We enter to find ourselves backstage at Dylan’s last live performance. He’s taking a few questions from the press, chronicling the past with a soft-spoken worldview that is anything but weary. There’s a bottle of Heavens Door Tennessee Bourbon, the whiskey owned and approved by Dylan, which incorporates into the design the gates to Dylan’s home which he welded himself. Only someone as crazy as the man who brings to the Fringe three separate shows at three separate venues would be unhinged enough to come to Scotch-land and promote an American rye.
Starting with Dylan’s whiskey is a smart and stylish opening by the play’s author, the magnificent multi Fringe First-winning John Clancy. The fruits of Dylan’s success as a songwriter have liberated him, materially-speaking, to concentrate on intellectual and spiritual pursuits.
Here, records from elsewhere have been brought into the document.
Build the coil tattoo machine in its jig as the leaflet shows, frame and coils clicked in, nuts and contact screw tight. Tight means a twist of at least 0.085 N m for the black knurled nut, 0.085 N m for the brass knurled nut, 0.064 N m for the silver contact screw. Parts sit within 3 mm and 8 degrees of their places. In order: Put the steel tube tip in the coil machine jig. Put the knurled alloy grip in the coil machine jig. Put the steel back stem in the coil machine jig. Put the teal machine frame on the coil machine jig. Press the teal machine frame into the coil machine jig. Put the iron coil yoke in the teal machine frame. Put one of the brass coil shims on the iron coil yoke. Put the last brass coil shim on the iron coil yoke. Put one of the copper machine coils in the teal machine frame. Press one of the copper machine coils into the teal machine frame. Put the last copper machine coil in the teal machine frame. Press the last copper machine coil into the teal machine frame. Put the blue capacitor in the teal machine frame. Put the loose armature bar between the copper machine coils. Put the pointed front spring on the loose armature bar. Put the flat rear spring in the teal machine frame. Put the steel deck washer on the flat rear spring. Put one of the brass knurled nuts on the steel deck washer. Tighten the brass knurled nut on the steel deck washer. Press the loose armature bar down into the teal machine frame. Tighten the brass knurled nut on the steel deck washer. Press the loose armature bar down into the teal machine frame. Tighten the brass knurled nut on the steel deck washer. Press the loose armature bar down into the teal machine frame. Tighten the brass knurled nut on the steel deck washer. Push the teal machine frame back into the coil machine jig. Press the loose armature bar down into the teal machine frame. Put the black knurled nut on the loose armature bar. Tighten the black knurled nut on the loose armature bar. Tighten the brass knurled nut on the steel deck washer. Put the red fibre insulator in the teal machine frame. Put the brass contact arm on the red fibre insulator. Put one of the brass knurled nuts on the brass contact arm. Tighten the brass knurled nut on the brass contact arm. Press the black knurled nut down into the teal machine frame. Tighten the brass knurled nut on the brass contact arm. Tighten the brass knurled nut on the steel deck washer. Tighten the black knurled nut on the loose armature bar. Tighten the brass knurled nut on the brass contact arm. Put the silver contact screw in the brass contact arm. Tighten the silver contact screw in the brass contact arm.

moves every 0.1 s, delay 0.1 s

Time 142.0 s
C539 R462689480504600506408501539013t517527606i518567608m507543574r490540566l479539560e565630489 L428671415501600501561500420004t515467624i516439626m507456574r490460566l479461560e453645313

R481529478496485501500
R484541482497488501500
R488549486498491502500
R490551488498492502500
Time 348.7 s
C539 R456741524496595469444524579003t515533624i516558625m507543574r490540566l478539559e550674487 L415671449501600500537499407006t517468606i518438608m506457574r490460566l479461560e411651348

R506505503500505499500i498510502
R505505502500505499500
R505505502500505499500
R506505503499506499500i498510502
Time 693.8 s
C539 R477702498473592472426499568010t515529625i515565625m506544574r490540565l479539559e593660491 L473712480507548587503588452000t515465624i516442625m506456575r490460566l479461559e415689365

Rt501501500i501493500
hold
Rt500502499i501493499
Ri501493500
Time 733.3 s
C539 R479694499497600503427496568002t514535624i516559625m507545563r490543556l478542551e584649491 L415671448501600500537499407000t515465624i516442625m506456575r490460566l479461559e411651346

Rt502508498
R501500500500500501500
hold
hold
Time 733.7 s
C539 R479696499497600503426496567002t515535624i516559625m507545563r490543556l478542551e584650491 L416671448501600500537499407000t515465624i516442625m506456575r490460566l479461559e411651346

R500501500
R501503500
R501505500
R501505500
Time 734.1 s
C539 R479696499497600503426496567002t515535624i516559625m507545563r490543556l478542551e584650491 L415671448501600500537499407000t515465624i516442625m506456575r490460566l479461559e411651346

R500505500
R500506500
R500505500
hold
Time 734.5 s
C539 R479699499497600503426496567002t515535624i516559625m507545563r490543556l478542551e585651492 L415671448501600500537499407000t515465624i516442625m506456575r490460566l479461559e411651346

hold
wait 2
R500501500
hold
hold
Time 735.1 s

We are hearing the voice of an unwilling guru who prefers questions to answers, individuality to conformity. Yet Bob Dylan, we learn, is just as much a carefully curated brand as his spirituous liquor. There’s some great fourth wall smashing over Utton’s choice of attire for the upcoming final performance – should it be the dark or the light black shirt. Folk know what Bob Dylan is supposed to look like and they’re meant to.
Brand Bob Dylan is a single oak tree, grown of over 200 acorns – the memorized folk songs which became his early musical bedrock and turned Robert Allen Zimmerman’s stage persona into a household name. The Dylan on our stage has no desire to become an exhibit, a fossil on display like one of the pictures on those bucket lists of paintings one simply has to see this side of heaven’s door. And so he’s calling time, and what a time it was. A time of war in SouthEast Asia. Social and political discord in the West. Changing fashions and age old problems. What must have it been like to have seen all this from the personal and professional perspective of Bob Dylan?
I come away liking Utton’s soft-spoken, open-minded, big-hearted character. I’d like to buy a couple of t-shirts, or maybe some tea towels with some of John Clancy’s most ringing lines and phrases. But then, of course, they wouldn’t have the impact of Utton’s unique, transcendental delivery. I’m looking at Pip Utton, but I’m seeing Bob Dylan. How does he do that? Maybe we’d all look this good if we had David Calvitto directing us too. Calvitto is an actor’s actor. A firm Fringe favourite and the ideal choice to stage a show that walks so softly while carrying a big stick. Utton performing, Clancy writing, Calvitto directing. It’s like all our EdFringe Christmases have come at once. Just add Guy Masterson and Sir Ian McGandolph selling ice cream in the foyer and you’ve got yourself the perfect theatrical experience.